PMU data‐based power‐load imbalance estimation is a key estimation to successfully handle the emergency control strategies, e.g. load shedding, and protection plans. In case of detecting a contingency or an emergency condition, following comparing of frequency, voltage, and their rate of changes with the specified threshold values, an estimation algorithm must estimate the size of disturbance to use in the available emergency control systems and special protection schemes. This online estimation is an important issue to realize a successful load‐shedding scheme with minimum amount of shed load.

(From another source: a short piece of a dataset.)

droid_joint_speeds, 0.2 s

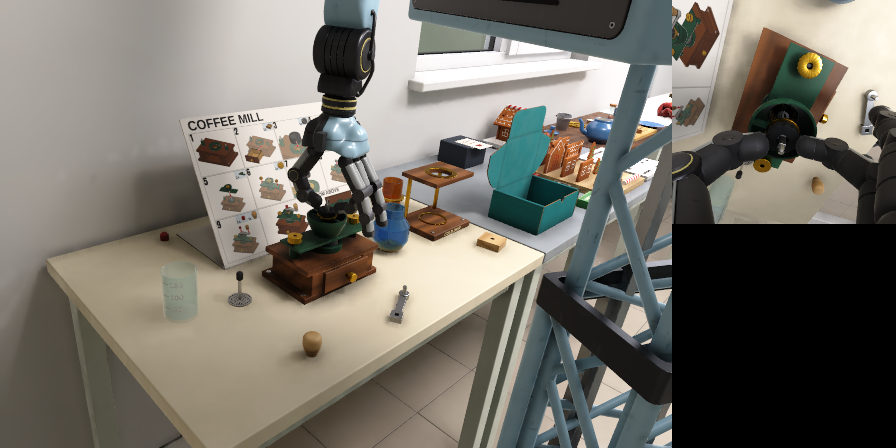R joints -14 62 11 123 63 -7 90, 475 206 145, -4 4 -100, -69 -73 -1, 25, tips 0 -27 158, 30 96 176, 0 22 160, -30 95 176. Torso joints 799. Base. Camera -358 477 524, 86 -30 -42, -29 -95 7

Conventionally, for the estimation of the size of load‐power mismatch, the swing equation is used. The estimated imbalance based on this method may far from real power mismatch as it relies on three worst assumptions: (i) there is no additional active power variation except for that of disturbance, (ii) there is a negligible reactive‐power imbalance in response to sudden active power imbalance, and (iii) the inertia constant assumed to be known. This under/over‐estimation causes inaccurate calculation of total amount of load to be shed.

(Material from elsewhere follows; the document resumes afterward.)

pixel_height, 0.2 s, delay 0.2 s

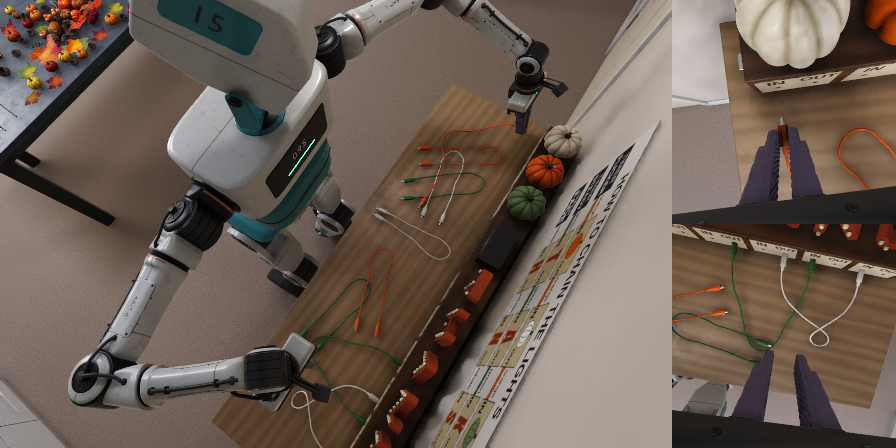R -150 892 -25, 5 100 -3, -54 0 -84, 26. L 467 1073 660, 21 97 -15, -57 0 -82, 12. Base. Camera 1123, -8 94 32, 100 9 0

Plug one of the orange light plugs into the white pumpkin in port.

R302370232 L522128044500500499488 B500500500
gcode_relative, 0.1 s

In [117], for estimating the size of disturbance, some appropriate base‐case features are selected from a set of pre‐defined base cases. Moreover, an efficient yet simple logic is defined to select appropriate base‐case for the received data. This approach benefits from the use of PMU data to precise calculation of the required amount of load to be shed, in one‐step and in a short time in comparison with the actual time. The proposed scheme relies on fast, yet iterative, estimation of frequency nadir, and time of minimum frequency occurrence. Accordingly, the inertia constant as well as the size of power mismatch are estimated which, in turn, compares with the maximum size of imbalance, satisfying the pre‐specified thresholds, to determine the amount of shed load.

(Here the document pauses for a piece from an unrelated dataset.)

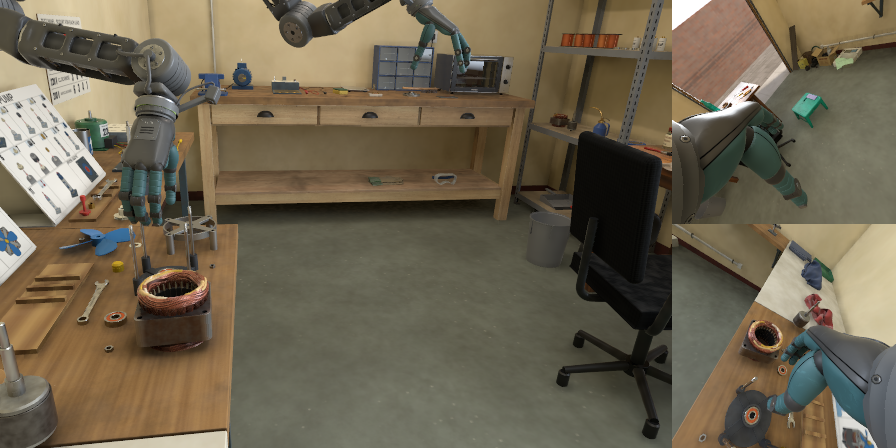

Modern power grids face new technical challenges arising from the increasing penetration of power‐electronic‐connected RESs/DGs. Increasing MGs/DGs penetration level may adversely affect frequency response and voltage and system control and lead to degraded performance of traditional control schemes. This, in turn, may result in large deviations and, potentially, system instability.
This chapter provides the pre‐requirement terminology and general background for the next chapters of this book. The term power system stability and control with an updated brief review on the areas of frequency, voltage, and angle controls, concerning the penetration of RESs/DGs, is discussed. In response to the existing challenges in penetration of more RESs/DGs to the grid, the necessity of using data‐driven modeling, parameters estimation, and control synthesis in wide‐area power systems is emphasized.